Dans le village de Kayodé, 30% ont un taux au-dessus de 12µg/g, donc nettement supérieur à la limite de 10µg/g fixée par l’OMS, et plus de 50% sont supérieurs à 10µg/g.
Dans les villages de Twenké et Taluwen les taux sont essentiellement compris entre 8µg/g et 10µg/g.
L’enquête conjointe sur les habitudes alimentaires des personnes prélevées confirme aussi le lien direct entre la consommation de poisson et la concentration de mercure dans les cheveux. Ainsi les dosages les plus faibles concernent les personnes ayant une nourriture plus variée donc moins dépendante du poisson.

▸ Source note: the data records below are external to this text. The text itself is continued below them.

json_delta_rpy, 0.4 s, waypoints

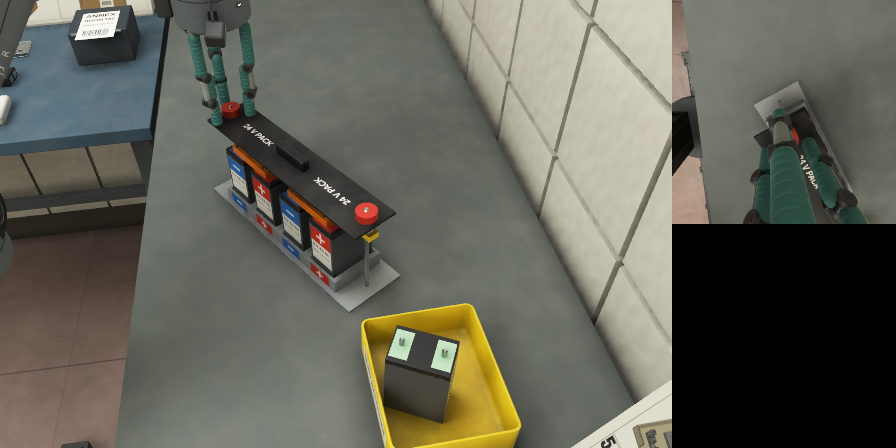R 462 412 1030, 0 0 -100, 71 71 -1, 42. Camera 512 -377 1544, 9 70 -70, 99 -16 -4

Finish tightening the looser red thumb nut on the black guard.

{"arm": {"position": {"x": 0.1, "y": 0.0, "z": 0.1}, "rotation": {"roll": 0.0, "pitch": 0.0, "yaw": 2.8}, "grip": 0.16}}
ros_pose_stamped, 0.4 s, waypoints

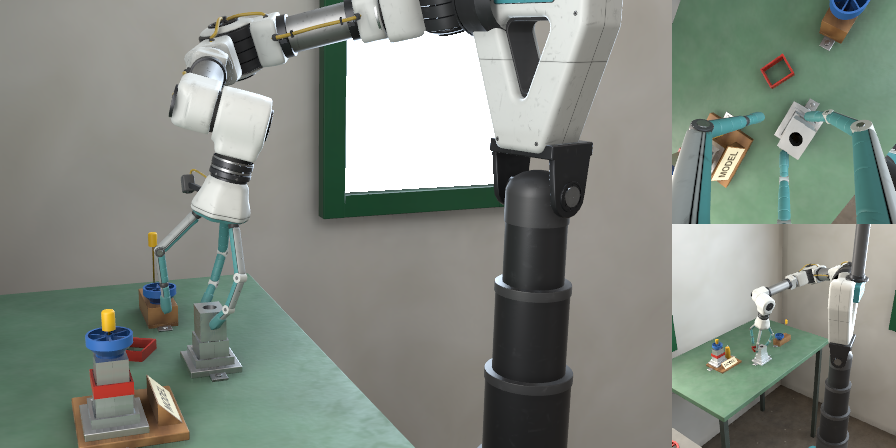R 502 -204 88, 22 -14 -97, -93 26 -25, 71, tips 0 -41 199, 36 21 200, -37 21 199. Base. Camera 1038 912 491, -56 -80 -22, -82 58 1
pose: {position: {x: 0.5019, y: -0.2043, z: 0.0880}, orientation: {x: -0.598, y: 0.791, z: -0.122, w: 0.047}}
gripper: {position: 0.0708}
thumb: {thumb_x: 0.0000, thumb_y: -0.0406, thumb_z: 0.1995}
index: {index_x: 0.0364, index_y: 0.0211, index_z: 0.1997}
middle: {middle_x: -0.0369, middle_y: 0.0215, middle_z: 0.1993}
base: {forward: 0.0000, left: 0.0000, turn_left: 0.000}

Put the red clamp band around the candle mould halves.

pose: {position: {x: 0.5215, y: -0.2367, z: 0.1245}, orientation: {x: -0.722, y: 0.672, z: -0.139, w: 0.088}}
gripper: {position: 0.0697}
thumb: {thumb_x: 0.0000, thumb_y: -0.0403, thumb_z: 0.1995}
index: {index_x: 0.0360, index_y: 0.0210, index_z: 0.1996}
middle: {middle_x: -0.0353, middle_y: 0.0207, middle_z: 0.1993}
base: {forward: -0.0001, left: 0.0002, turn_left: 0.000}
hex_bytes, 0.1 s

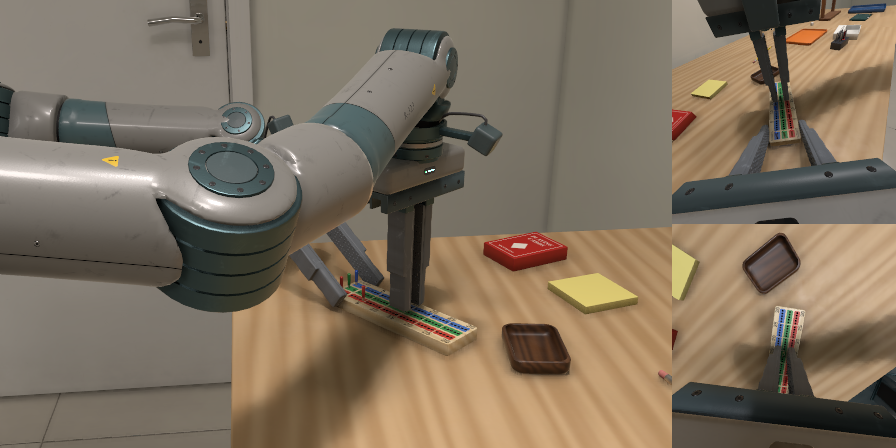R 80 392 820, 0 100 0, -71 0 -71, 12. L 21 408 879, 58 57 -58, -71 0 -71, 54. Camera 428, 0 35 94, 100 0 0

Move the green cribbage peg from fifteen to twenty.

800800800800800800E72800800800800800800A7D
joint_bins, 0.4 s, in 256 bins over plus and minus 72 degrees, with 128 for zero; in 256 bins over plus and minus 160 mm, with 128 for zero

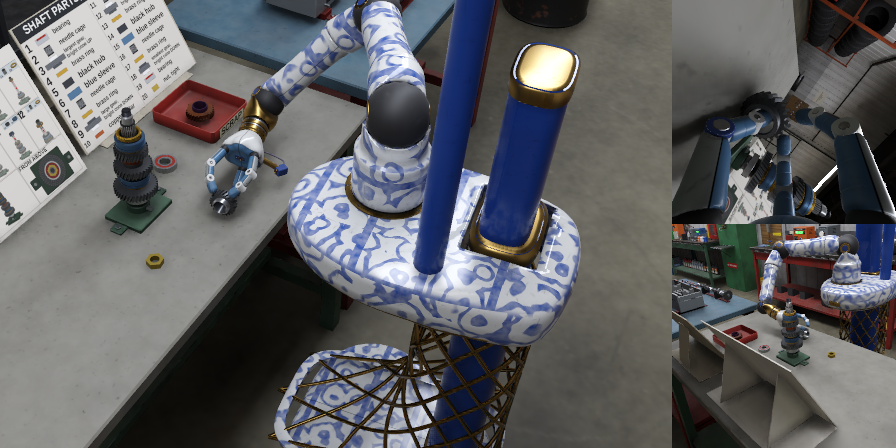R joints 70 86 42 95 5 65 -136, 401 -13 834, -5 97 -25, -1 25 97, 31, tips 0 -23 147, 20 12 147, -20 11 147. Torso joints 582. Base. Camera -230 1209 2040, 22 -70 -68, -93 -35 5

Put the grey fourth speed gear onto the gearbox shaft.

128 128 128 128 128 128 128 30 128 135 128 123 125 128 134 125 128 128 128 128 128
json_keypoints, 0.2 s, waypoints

A la vue de ces résultats, il s’avère aussi que les mesures de prévention préconisées par les autorités sanitaires visant à ne pas consommer de poissons carnassiers (aïmara, piraïe, huluwi, mitala, agonosu) sont inapplicables car les besoins alimentaires ne peuvent être couverts par les espèces les moins contaminées et le gibier dans cette région est décimé par les orpailleurs clandestins.
Conclusion :
L’imprégnation mercurielle des populations du Haut-Maroni n’a pas régressé et les risques de voir se développer les mêmes pathologies qu’à Minamata sont toujours présents.
La neurotoxicité du méthylmercure a de graves conséquences sur la santé des personnes exposées et plus particulièrement chez les jeunes enfants qui sont beaucoup plus sensibles. Ceux-ci peuvent souffrir de lésions plus diffuses et étendues, entre autres, des retards psycho-moteurs et des altérations du champ visuel.
De même le méthymercure est foetotoxique, ce qui explique le nombre anormal de malformations néonatales et de grossesses non abouties dans les villages les plus touchés par le mercure.
L’analogie entre les victimes du mercure à Minamata et les populations amérindiennes du Haut-Maroni est forte et le pire est à venir car il est à craindre que de nombreux décès en ‘pays indien’ ne soient imputables à l’imprégnation mercurielle.